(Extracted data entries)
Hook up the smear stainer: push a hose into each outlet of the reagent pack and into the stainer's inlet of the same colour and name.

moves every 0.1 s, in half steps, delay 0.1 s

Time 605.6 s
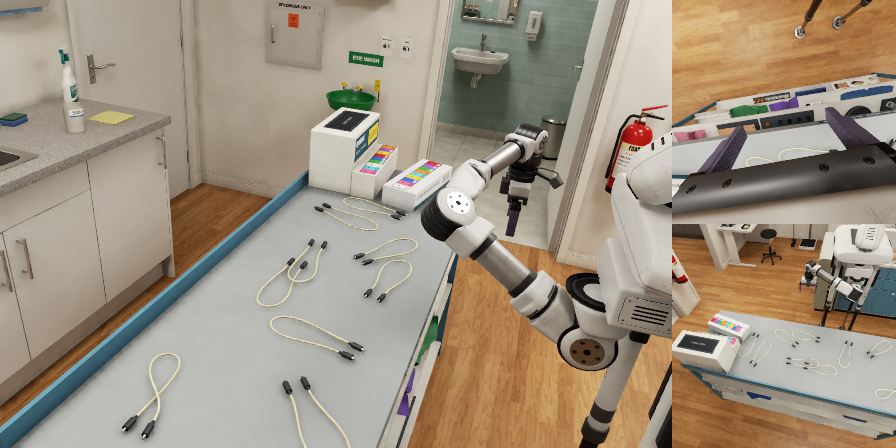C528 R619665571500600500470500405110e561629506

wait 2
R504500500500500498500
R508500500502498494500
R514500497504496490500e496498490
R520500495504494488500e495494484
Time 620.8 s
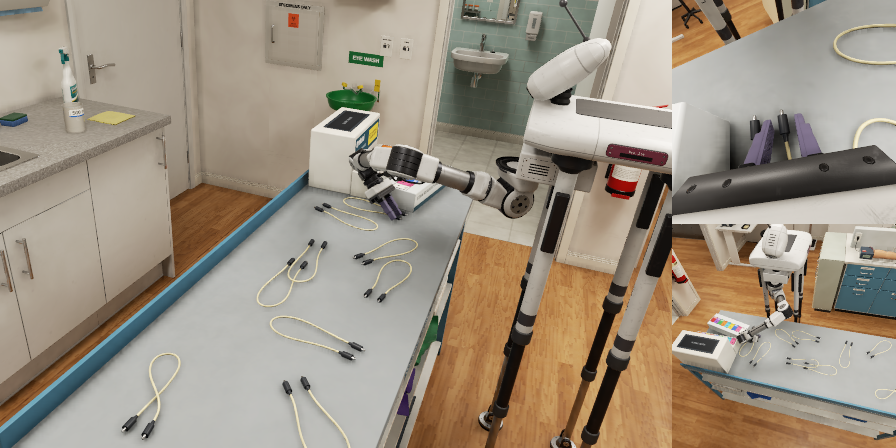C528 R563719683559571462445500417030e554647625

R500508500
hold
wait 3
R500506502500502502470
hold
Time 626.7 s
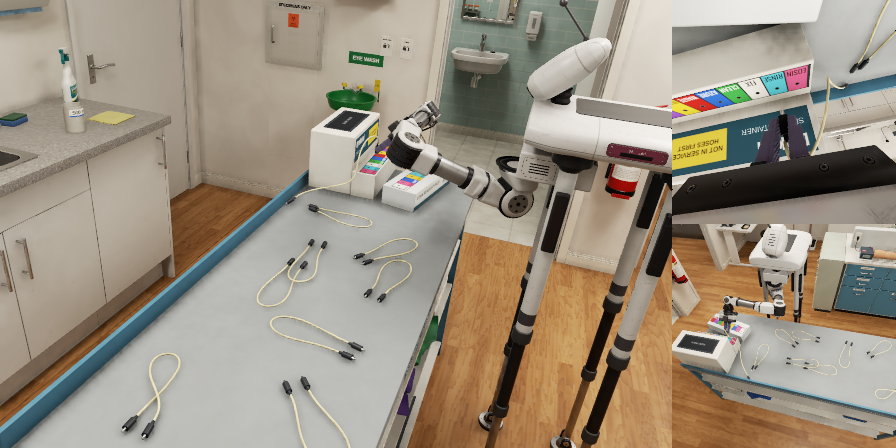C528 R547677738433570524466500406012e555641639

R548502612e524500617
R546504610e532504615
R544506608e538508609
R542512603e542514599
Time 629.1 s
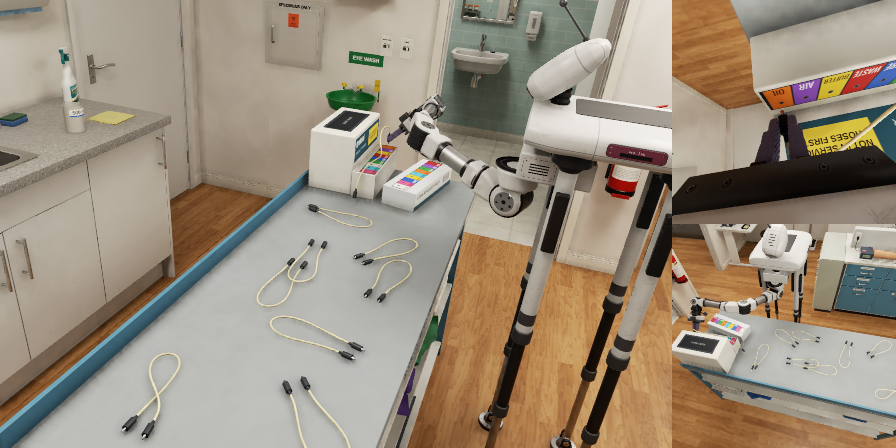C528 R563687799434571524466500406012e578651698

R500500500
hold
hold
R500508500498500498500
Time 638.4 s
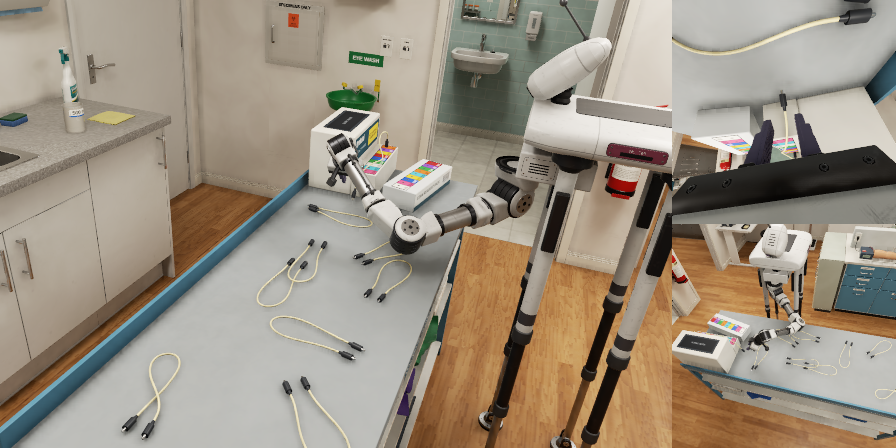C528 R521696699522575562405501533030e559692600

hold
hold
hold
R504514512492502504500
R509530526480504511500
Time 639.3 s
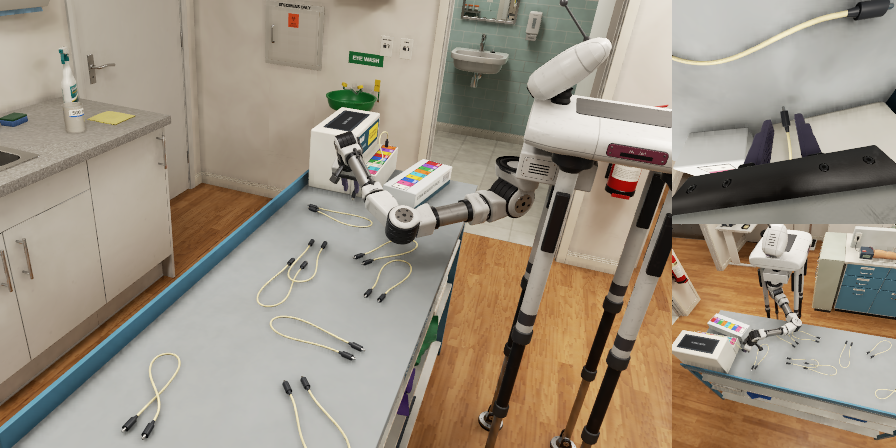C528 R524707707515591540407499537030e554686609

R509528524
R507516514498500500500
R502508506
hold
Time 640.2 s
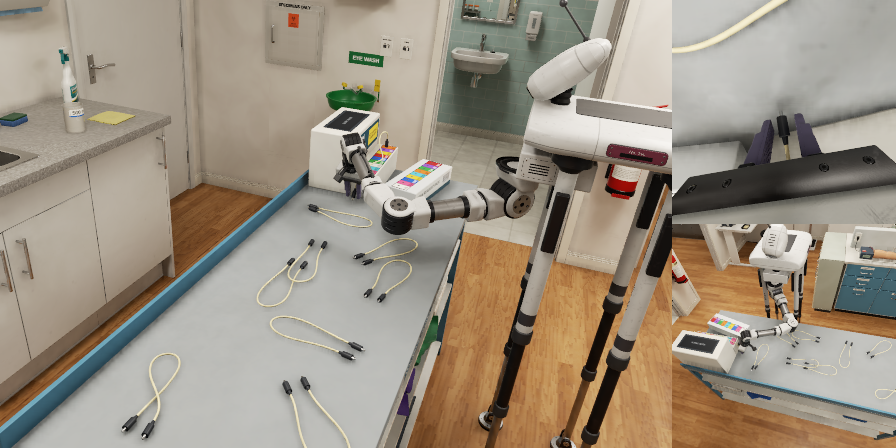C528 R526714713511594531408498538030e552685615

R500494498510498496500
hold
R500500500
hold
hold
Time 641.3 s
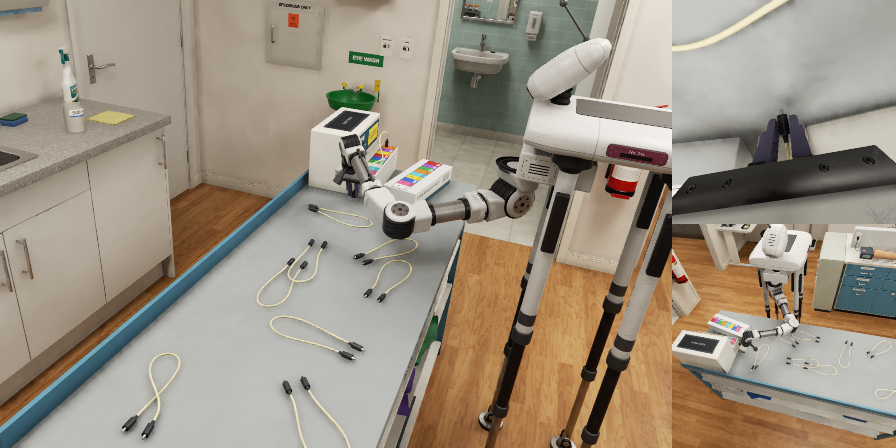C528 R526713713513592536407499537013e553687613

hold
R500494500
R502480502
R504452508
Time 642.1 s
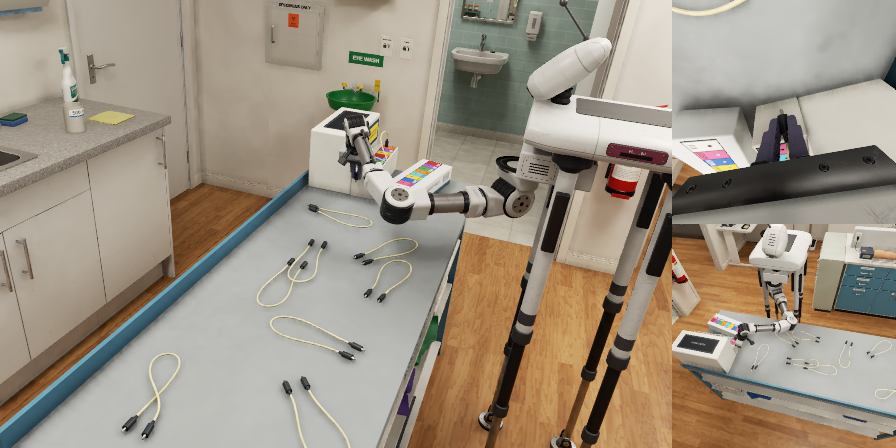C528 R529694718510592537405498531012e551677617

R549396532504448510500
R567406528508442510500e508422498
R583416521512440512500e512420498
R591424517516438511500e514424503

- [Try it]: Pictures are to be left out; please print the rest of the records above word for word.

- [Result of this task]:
Hook up the smear stainer: push a hose into each outlet of the reagent pack and into the stainer's inlet of the same colour and name.

moves every 0.1 s, in half steps, delay 0.1 s

Time 605.6 s
C528 R619665571500600500470500405110e561629506

wait 2
R504500500500500498500
R508500500502498494500
R514500497504496490500e496498490
R520500495504494488500e495494484
Time 620.8 s
C528 R563719683559571462445500417030e554647625

R500508500
hold
wait 3
R500506502500502502470
hold
Time 626.7 s
C528 R547677738433570524466500406012e555641639

R548502612e524500617
R546504610e532504615
R544506608e538508609
R542512603e542514599
Time 629.1 s
C528 R563687799434571524466500406012e578651698

R500500500
hold
hold
R500508500498500498500
Time 638.4 s
C528 R521696699522575562405501533030e559692600

hold
hold
hold
R504514512492502504500
R509530526480504511500
Time 639.3 s
C528 R524707707515591540407499537030e554686609

R509528524
R507516514498500500500
R502508506
hold
Time 640.2 s
C528 R526714713511594531408498538030e552685615

R500494498510498496500
hold
R500500500
hold
hold
Time 641.3 s
C528 R526713713513592536407499537013e553687613

hold
R500494500
R502480502
R504452508
Time 642.1 s
C528 R529694718510592537405498531012e551677617

R549396532504448510500
R567406528508442510500e508422498
R583416521512440512500e512420498
R591424517516438511500e514424503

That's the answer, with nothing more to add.